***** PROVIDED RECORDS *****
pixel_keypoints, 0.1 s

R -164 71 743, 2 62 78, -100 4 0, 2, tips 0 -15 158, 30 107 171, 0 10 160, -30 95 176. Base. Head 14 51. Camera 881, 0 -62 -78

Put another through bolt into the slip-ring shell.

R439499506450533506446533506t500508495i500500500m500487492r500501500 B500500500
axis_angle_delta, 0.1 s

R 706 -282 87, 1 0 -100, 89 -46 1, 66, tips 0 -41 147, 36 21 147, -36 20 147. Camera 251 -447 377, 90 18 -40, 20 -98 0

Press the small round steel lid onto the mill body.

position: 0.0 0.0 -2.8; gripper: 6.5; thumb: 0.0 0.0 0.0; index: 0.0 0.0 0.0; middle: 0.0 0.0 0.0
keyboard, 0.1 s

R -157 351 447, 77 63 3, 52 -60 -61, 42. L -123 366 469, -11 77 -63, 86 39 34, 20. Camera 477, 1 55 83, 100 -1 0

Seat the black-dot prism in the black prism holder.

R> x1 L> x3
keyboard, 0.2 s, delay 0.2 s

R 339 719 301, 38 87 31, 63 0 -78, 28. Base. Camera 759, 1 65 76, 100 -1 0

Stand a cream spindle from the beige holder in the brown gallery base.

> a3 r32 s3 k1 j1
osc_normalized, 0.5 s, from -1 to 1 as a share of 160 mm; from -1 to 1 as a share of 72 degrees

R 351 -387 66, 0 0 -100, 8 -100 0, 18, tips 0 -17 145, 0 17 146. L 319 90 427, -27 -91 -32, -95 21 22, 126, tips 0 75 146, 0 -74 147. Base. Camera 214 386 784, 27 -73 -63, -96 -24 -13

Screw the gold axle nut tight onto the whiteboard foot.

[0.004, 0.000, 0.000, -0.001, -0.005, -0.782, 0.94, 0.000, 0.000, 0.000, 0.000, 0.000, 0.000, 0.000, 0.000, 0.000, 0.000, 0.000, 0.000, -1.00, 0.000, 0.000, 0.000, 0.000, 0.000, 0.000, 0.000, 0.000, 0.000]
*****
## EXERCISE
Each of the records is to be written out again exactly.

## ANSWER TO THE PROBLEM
pixel_keypoints, 0.1 s

R -164 71 743, 2 62 78, -100 4 0, 2, tips 0 -15 158, 30 107 171, 0 10 160, -30 95 176. Base. Head 14 51. Camera 881, 0 -62 -78

Put another through bolt into the slip-ring shell.

R439499506450533506446533506t500508495i500500500m500487492r500501500 B500500500
axis_angle_delta, 0.1 s

R 706 -282 87, 1 0 -100, 89 -46 1, 66, tips 0 -41 147, 36 21 147, -36 20 147. Camera 251 -447 377, 90 18 -40, 20 -98 0

Press the small round steel lid onto the mill body.

position: 0.0 0.0 -2.8; gripper: 6.5; thumb: 0.0 0.0 0.0; index: 0.0 0.0 0.0; middle: 0.0 0.0 0.0
keyboard, 0.1 s

R -157 351 447, 77 63 3, 52 -60 -61, 42. L -123 366 469, -11 77 -63, 86 39 34, 20. Camera 477, 1 55 83, 100 -1 0

Seat the black-dot prism in the black prism holder.

R> x1 L> x3
keyboard, 0.2 s, delay 0.2 s

R 339 719 301, 38 87 31, 63 0 -78, 28. Base. Camera 759, 1 65 76, 100 -1 0

Stand a cream spindle from the beige holder in the brown gallery base.

> a3 r32 s3 k1 j1
osc_normalized, 0.5 s, from -1 to 1 as a share of 160 mm; from -1 to 1 as a share of 72 degrees

R 351 -387 66, 0 0 -100, 8 -100 0, 18, tips 0 -17 145, 0 17 146. L 319 90 427, -27 -91 -32, -95 21 22, 126, tips 0 75 146, 0 -74 147. Base. Camera 214 386 784, 27 -73 -63, -96 -24 -13

Screw the gold axle nut tight onto the whiteboard foot.

[0.004, 0.000, 0.000, -0.001, -0.005, -0.782, 0.94, 0.000, 0.000, 0.000, 0.000, 0.000, 0.000, 0.000, 0.000, 0.000, 0.000, 0.000, 0.000, -1.00, 0.000, 0.000, 0.000, 0.000, 0.000, 0.000, 0.000, 0.000, 0.000]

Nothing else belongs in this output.